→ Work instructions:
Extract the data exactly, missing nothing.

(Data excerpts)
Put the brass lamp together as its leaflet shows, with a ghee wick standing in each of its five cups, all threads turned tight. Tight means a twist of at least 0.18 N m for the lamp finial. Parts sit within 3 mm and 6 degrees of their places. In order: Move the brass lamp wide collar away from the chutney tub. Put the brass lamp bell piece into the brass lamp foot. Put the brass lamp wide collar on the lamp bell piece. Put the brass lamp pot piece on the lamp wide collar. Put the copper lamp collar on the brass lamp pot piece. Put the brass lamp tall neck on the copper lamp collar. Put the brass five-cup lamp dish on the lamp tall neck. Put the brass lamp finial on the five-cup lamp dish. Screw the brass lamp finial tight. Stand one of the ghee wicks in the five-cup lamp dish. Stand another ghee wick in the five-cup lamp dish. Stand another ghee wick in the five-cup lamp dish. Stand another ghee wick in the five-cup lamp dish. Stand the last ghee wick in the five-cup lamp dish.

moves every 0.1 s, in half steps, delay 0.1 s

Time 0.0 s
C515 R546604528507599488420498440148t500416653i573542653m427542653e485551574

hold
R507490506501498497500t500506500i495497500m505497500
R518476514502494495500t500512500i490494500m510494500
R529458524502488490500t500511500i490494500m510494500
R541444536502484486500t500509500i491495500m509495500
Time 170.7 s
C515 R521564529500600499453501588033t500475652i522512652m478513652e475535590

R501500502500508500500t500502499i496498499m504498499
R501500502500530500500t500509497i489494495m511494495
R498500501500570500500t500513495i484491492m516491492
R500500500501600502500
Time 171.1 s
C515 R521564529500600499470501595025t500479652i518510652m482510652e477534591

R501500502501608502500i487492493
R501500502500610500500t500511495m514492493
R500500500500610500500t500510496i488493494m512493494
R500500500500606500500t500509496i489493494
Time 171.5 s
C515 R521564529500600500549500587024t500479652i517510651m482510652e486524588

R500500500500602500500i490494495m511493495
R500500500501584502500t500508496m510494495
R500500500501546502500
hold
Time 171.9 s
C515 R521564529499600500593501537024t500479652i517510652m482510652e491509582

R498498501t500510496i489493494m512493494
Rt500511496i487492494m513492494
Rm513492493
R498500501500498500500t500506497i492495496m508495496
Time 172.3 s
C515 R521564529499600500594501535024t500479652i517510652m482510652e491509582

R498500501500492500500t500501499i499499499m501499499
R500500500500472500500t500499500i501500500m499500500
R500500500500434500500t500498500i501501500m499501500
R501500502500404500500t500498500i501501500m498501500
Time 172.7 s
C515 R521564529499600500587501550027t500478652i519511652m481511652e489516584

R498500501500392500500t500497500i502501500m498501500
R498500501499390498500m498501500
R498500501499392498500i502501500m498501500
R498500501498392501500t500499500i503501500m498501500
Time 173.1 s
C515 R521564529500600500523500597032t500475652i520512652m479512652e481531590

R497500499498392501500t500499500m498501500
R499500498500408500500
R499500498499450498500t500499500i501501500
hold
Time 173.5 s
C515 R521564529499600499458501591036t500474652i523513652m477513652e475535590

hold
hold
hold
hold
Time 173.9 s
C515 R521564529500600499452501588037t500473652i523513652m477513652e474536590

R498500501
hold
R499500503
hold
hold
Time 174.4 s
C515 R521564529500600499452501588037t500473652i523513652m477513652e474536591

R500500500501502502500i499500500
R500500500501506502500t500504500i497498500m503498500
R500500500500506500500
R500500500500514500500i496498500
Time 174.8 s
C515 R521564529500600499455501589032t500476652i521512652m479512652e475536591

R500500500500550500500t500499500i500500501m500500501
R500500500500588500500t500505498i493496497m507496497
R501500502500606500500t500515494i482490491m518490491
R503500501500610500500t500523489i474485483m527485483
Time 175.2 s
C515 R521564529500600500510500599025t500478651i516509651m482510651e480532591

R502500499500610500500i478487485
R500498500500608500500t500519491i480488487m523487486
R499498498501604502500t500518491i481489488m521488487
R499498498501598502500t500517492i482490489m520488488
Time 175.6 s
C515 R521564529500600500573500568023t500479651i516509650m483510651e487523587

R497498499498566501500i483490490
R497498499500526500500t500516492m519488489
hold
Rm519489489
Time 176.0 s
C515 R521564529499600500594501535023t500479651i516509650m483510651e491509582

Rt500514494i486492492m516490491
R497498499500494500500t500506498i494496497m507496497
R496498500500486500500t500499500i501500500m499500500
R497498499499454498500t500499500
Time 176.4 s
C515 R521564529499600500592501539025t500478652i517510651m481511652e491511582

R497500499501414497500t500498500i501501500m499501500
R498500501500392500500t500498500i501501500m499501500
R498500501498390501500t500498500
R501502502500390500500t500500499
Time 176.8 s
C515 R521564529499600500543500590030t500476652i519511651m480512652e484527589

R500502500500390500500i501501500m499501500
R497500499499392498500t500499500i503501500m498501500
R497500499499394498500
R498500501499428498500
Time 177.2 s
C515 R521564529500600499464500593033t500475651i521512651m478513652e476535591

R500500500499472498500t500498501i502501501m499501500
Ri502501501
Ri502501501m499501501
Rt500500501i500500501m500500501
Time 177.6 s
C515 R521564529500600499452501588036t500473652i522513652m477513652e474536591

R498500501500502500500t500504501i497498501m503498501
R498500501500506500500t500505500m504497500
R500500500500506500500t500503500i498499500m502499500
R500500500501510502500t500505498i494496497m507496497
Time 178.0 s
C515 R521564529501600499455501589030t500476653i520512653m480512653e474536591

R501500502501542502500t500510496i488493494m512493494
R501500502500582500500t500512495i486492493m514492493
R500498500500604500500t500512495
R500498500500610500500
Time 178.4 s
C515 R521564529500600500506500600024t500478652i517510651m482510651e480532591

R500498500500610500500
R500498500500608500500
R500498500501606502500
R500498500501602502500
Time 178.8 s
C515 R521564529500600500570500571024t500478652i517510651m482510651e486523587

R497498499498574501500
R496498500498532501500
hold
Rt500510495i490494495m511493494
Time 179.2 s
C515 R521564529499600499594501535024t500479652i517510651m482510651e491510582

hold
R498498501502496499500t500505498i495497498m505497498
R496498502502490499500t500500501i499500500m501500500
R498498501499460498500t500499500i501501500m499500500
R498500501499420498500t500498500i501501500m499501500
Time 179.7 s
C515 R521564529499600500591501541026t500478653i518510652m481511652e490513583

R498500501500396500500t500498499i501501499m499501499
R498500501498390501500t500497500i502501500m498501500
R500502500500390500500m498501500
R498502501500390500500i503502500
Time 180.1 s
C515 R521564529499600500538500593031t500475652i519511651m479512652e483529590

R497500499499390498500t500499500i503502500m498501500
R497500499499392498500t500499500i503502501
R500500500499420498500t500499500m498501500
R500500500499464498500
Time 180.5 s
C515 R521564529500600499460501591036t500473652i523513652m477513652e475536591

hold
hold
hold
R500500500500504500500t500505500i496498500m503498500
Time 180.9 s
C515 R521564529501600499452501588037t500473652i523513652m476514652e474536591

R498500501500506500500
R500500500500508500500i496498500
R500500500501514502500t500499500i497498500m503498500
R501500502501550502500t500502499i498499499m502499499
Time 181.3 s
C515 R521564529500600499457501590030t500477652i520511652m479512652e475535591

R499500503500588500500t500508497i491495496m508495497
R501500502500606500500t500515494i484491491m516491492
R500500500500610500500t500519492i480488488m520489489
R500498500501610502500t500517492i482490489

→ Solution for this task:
Put the brass lamp together as its leaflet shows, with a ghee wick standing in each of its five cups, all threads turned tight. Tight means a twist of at least 0.18 N m for the lamp finial. Parts sit within 3 mm and 6 degrees of their places. In order: Move the brass lamp wide collar away from the chutney tub. Put the brass lamp bell piece into the brass lamp foot. Put the brass lamp wide collar on the lamp bell piece. Put the brass lamp pot piece on the lamp wide collar. Put the copper lamp collar on the brass lamp pot piece. Put the brass lamp tall neck on the copper lamp collar. Put the brass five-cup lamp dish on the lamp tall neck. Put the brass lamp finial on the five-cup lamp dish. Screw the brass lamp finial tight. Stand one of the ghee wicks in the five-cup lamp dish. Stand another ghee wick in the five-cup lamp dish. Stand another ghee wick in the five-cup lamp dish. Stand another ghee wick in the five-cup lamp dish. Stand the last ghee wick in the five-cup lamp dish.

moves every 0.1 s, in half steps, delay 0.1 s

Time 0.0 s
C515 R546604528507599488420498440148t500416653i573542653m427542653e485551574

hold
R507490506501498497500t500506500i495497500m505497500
R518476514502494495500t500512500i490494500m510494500
R529458524502488490500t500511500i490494500m510494500
R541444536502484486500t500509500i491495500m509495500
Time 170.7 s
C515 R521564529500600499453501588033t500475652i522512652m478513652e475535590

R501500502500508500500t500502499i496498499m504498499
R501500502500530500500t500509497i489494495m511494495
R498500501500570500500t500513495i484491492m516491492
R500500500501600502500
Time 171.1 s
C515 R521564529500600499470501595025t500479652i518510652m482510652e477534591

R501500502501608502500i487492493
R501500502500610500500t500511495m514492493
R500500500500610500500t500510496i488493494m512493494
R500500500500606500500t500509496i489493494
Time 171.5 s
C515 R521564529500600500549500587024t500479652i517510651m482510652e486524588

R500500500500602500500i490494495m511493495
R500500500501584502500t500508496m510494495
R500500500501546502500
hold
Time 171.9 s
C515 R521564529499600500593501537024t500479652i517510652m482510652e491509582

R498498501t500510496i489493494m512493494
Rt500511496i487492494m513492494
Rm513492493
R498500501500498500500t500506497i492495496m508495496
Time 172.3 s
C515 R521564529499600500594501535024t500479652i517510652m482510652e491509582

R498500501500492500500t500501499i499499499m501499499
R500500500500472500500t500499500i501500500m499500500
R500500500500434500500t500498500i501501500m499501500
R501500502500404500500t500498500i501501500m498501500
Time 172.7 s
C515 R521564529499600500587501550027t500478652i519511652m481511652e489516584

R498500501500392500500t500497500i502501500m498501500
R498500501499390498500m498501500
R498500501499392498500i502501500m498501500
R498500501498392501500t500499500i503501500m498501500
Time 173.1 s
C515 R521564529500600500523500597032t500475652i520512652m479512652e481531590

R497500499498392501500t500499500m498501500
R499500498500408500500
R499500498499450498500t500499500i501501500
hold
Time 173.5 s
C515 R521564529499600499458501591036t500474652i523513652m477513652e475535590

hold
hold
hold
hold
Time 173.9 s
C515 R521564529500600499452501588037t500473652i523513652m477513652e474536590

R498500501
hold
R499500503
hold
hold
Time 174.4 s
C515 R521564529500600499452501588037t500473652i523513652m477513652e474536591

R500500500501502502500i499500500
R500500500501506502500t500504500i497498500m503498500
R500500500500506500500
R500500500500514500500i496498500
Time 174.8 s
C515 R521564529500600499455501589032t500476652i521512652m479512652e475536591

R500500500500550500500t500499500i500500501m500500501
R500500500500588500500t500505498i493496497m507496497
R501500502500606500500t500515494i482490491m518490491
R503500501500610500500t500523489i474485483m527485483
Time 175.2 s
C515 R521564529500600500510500599025t500478651i516509651m482510651e480532591

R502500499500610500500i478487485
R500498500500608500500t500519491i480488487m523487486
R499498498501604502500t500518491i481489488m521488487
R499498498501598502500t500517492i482490489m520488488
Time 175.6 s
C515 R521564529500600500573500568023t500479651i516509650m483510651e487523587

R497498499498566501500i483490490
R497498499500526500500t500516492m519488489
hold
Rm519489489
Time 176.0 s
C515 R521564529499600500594501535023t500479651i516509650m483510651e491509582

Rt500514494i486492492m516490491
R497498499500494500500t500506498i494496497m507496497
R496498500500486500500t500499500i501500500m499500500
R497498499499454498500t500499500
Time 176.4 s
C515 R521564529499600500592501539025t500478652i517510651m481511652e491511582

R497500499501414497500t500498500i501501500m499501500
R498500501500392500500t500498500i501501500m499501500
R498500501498390501500t500498500
R501502502500390500500t500500499
Time 176.8 s
C515 R521564529499600500543500590030t500476652i519511651m480512652e484527589

R500502500500390500500i501501500m499501500
R497500499499392498500t500499500i503501500m498501500
R497500499499394498500
R498500501499428498500
Time 177.2 s
C515 R521564529500600499464500593033t500475651i521512651m478513652e476535591

R500500500499472498500t500498501i502501501m499501500
Ri502501501
Ri502501501m499501501
Rt500500501i500500501m500500501
Time 177.6 s
C515 R521564529500600499452501588036t500473652i522513652m477513652e474536591

R498500501500502500500t500504501i497498501m503498501
R498500501500506500500t500505500m504497500
R500500500500506500500t500503500i498499500m502499500
R500500500501510502500t500505498i494496497m507496497
Time 178.0 s
C515 R521564529501600499455501589030t500476653i520512653m480512653e474536591

R501500502501542502500t500510496i488493494m512493494
R501500502500582500500t500512495i486492493m514492493
R500498500500604500500t500512495
R500498500500610500500
Time 178.4 s
C515 R521564529500600500506500600024t500478652i517510651m482510651e480532591

R500498500500610500500
R500498500500608500500
R500498500501606502500
R500498500501602502500
Time 178.8 s
C515 R521564529500600500570500571024t500478652i517510651m482510651e486523587

R497498499498574501500
R496498500498532501500
hold
Rt500510495i490494495m511493494
Time 179.2 s
C515 R521564529499600499594501535024t500479652i517510651m482510651e491510582

hold
R498498501502496499500t500505498i495497498m505497498
R496498502502490499500t500500501i499500500m501500500
R498498501499460498500t500499500i501501500m499500500
R498500501499420498500t500498500i501501500m499501500
Time 179.7 s
C515 R521564529499600500591501541026t500478653i518510652m481511652e490513583

R498500501500396500500t500498499i501501499m499501499
R498500501498390501500t500497500i502501500m498501500
R500502500500390500500m498501500
R498502501500390500500i503502500
Time 180.1 s
C515 R521564529499600500538500593031t500475652i519511651m479512652e483529590

R497500499499390498500t500499500i503502500m498501500
R497500499499392498500t500499500i503502501
R500500500499420498500t500499500m498501500
R500500500499464498500
Time 180.5 s
C515 R521564529500600499460501591036t500473652i523513652m477513652e475536591

hold
hold
hold
R500500500500504500500t500505500i496498500m503498500
Time 180.9 s
C515 R521564529501600499452501588037t500473652i523513652m476514652e474536591

R498500501500506500500
R500500500500508500500i496498500
R500500500501514502500t500499500i497498500m503498500
R501500502501550502500t500502499i498499499m502499499
Time 181.3 s
C515 R521564529500600499457501590030t500477652i520511652m479512652e475535591

R499500503500588500500t500508497i491495496m508495497
R501500502500606500500t500515494i484491491m516491492
R500500500500610500500t500519492i480488488m520489489
R500498500501610502500t500517492i482490489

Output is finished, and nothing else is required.